AGRICULTURE

1951 Crosley: Tiny, Economy Car

VERN PARKER
Motor Matters

Powell Crosley envisioned a tiny, lightweight economy car unlike anything Detroit was manufacturing. In 1951, a 1,370-pound Crosley Super Sedan 2nd had a base price of $1,033 and a 26.5-horsepower, four-cylinder engine.

In the late 1950s, John Van Sickle’s father operated an Amoco service station in a remote town of Ohio, far from Cincinnati where Crosleys were manufactured. The station’s service “truck” was an old Crosley.

Decades later, Van Sickle realized he missed the old Crosley and began looking for one to buy. After years of checking out countless disappointing Crosleys, one day a junkyard owner in Basking Ridge, N.J., telephoned to ask, “You the guy looking for a Crosley?”

Van Sickle answered in the affirmative. He was told that the car was a 1951 sedan that was more or less complete. “There’s a rod through the pan and the top is smashed down from kids jumping on it,” he was informed. If he wanted it, he’d better hurry. Otherwise, it was going to the crusher.

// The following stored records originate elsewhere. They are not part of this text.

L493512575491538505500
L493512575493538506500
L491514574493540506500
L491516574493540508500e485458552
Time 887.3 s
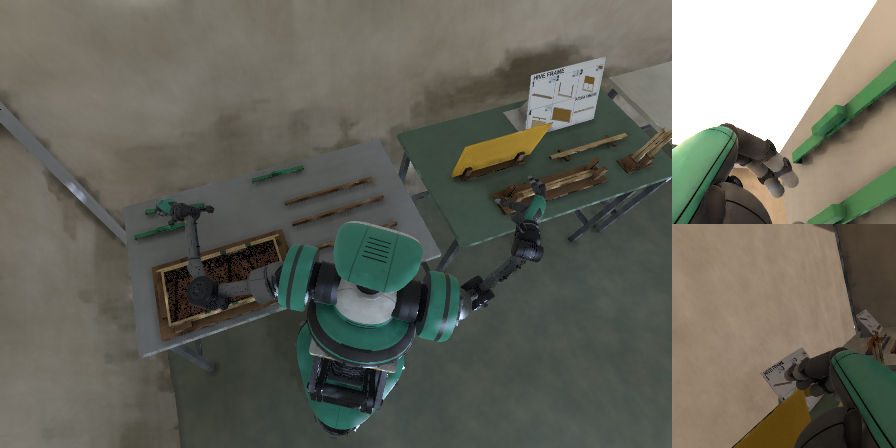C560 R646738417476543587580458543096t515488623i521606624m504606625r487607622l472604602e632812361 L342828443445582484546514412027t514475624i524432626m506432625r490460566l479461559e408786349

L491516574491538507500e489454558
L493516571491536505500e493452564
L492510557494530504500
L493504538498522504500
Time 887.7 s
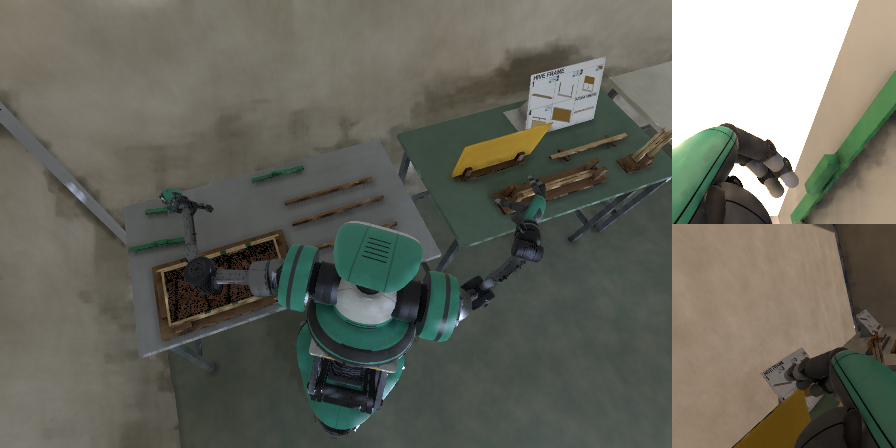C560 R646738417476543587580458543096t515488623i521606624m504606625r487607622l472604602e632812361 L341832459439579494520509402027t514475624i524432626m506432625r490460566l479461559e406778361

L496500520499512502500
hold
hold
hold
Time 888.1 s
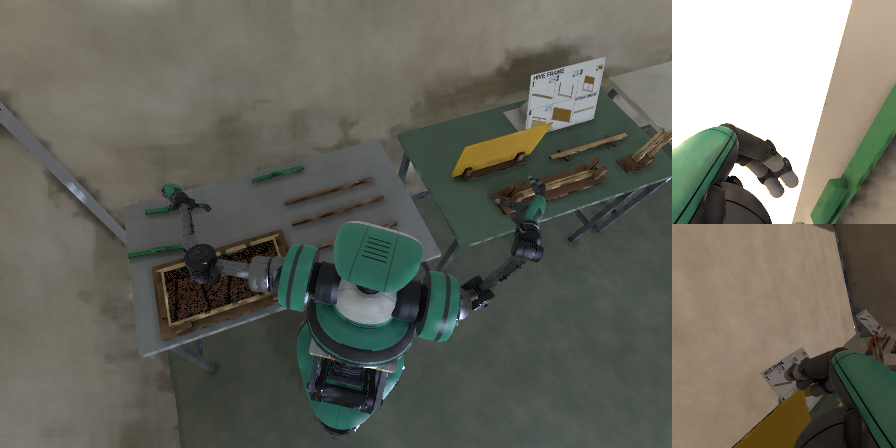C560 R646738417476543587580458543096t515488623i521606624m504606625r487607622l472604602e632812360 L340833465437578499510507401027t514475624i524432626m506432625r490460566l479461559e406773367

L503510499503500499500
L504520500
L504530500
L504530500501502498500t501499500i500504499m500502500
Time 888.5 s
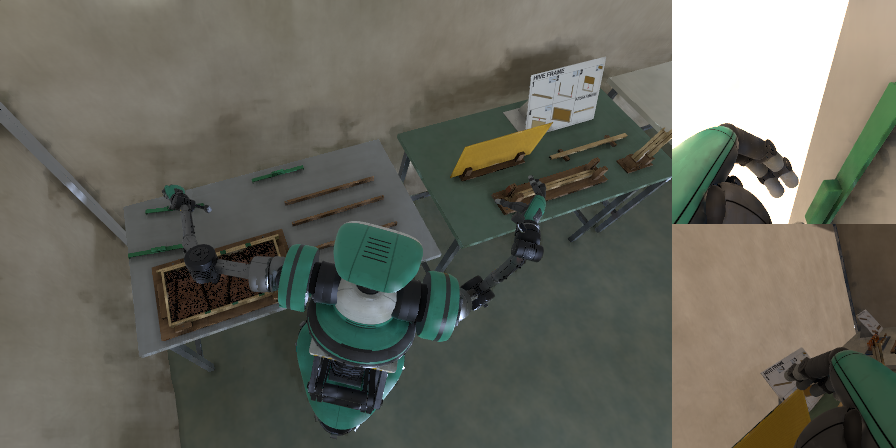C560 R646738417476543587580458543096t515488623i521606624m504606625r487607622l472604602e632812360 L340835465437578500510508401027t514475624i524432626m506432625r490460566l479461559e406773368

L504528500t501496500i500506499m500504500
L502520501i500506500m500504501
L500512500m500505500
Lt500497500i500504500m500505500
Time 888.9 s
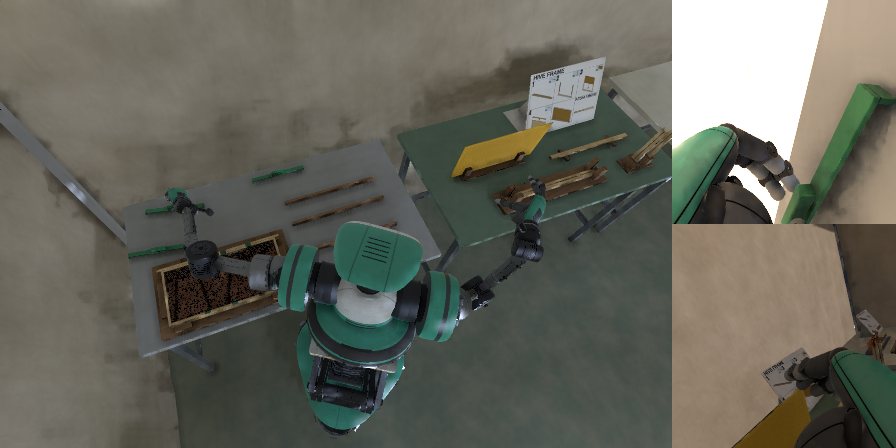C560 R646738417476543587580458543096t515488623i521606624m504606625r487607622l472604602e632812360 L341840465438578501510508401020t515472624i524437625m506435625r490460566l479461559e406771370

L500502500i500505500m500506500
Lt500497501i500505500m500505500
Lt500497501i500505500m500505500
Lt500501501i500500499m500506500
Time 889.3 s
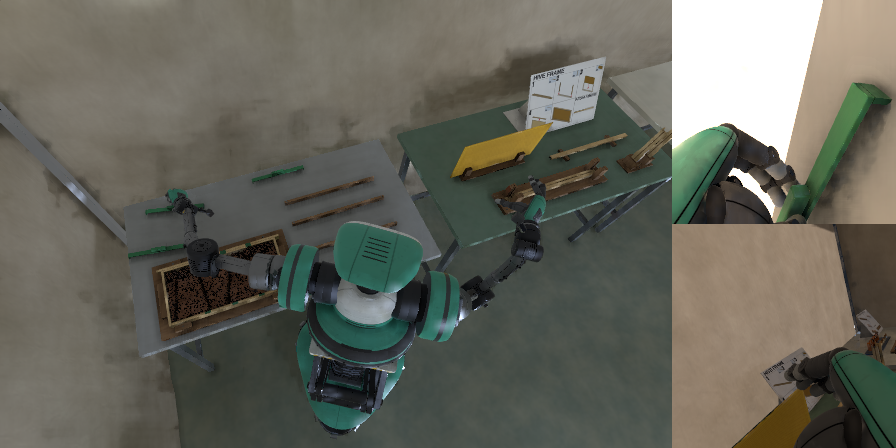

Van Sickle quickly drove to New Jersey to inspect the junkyard Crosley. Where others saw worn-out junk, Van Sickle saw a diamond in the rough and he was just the man to restore the sparkle to this gem. The original spare tire was still slung in its cradle under the car.

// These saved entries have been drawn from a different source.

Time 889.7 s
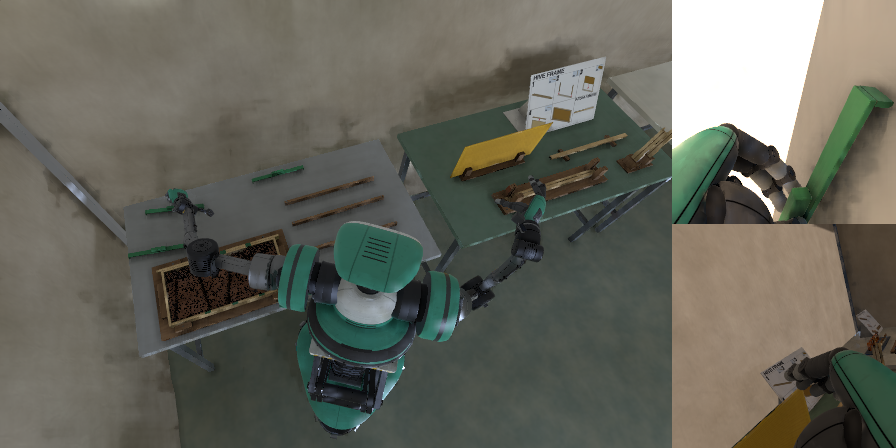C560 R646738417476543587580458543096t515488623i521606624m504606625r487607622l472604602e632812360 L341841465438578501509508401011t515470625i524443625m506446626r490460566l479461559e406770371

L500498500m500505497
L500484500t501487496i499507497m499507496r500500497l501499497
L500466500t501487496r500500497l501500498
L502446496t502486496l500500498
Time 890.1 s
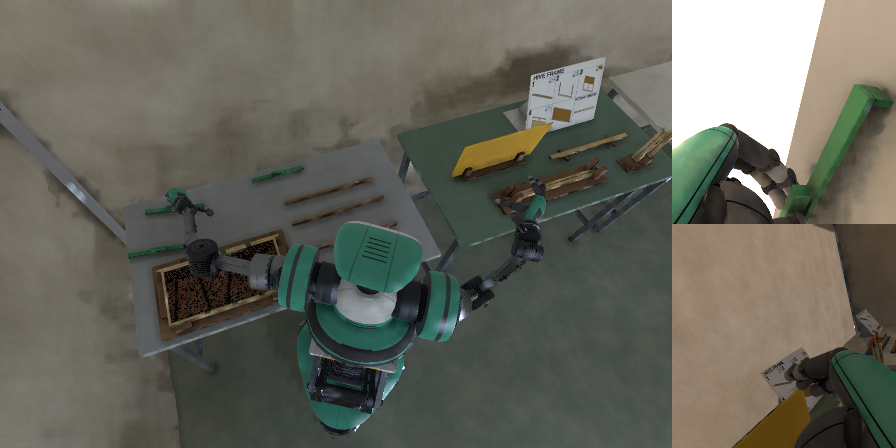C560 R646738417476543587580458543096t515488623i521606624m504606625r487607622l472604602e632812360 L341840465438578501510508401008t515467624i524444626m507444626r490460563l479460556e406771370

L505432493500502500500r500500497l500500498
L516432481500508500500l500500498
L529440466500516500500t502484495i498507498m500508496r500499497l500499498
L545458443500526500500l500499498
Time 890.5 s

After purchasing the bedraggled red Crosley, Van Sickle rented a two-wheel dolly and purchased a pair of boat trailer lights, which he attached via long wires to the rear of the Crosley to make it legal while being towed home to Virginia.

Numbers on the car indicate that it was the 26th Crosley built for 1951. The first order of business was to return the 44-cubic-inch L-head four-cylinder engine to working condition. With that task complete, Van Sickle removed the cardboard headliner and restored the roofline to something resembling the original.

He began to disassemble his 12-foot-long Crosley on its 80-inch wheelbase and eventually had a completely restored 1951 car that is, in now even better than it was originally.

In 1951, the Crosley was delivered as a deluxe model with a chrome propeller affixed to the center of the grille. The propeller would spin as the car was driven. The car also had two windshield wipers, a heater, and a suction-cup ashtray. “I just wish I had a chrome suction cup ashtray,” Van Sickle laments.

To the base price were added extra costs for transportation and the spare tire and tube. While stripping off the red paint he discovered that his 4-foot-wide vehicle left the factory with May Green paint and Cantor Cream wheels.

The three-speed floor-shift manual transmission is non-synchronized. “If you don’t double-clutch,” Van Sickle says, “It will leave you.”

At 70 miles per gallon, the 8-gallon gasoline tank provides enough fuel for well over a range of 500 miles. “I’ve had it up to 65 mph,” Van Sickle says. He did not purchase and restore his car as a garage ornament. For him, it brings back fond memories. “Wherever I drive it,” he says, “it always makes people smile.”

This 1951 Crosley was delivered as a deluxe model with a chrome propeller affixed to the center of the grille. The propeller would spin as the car was driven. The car also had two windshield wipers, a heater, and a suction-cup ashtray.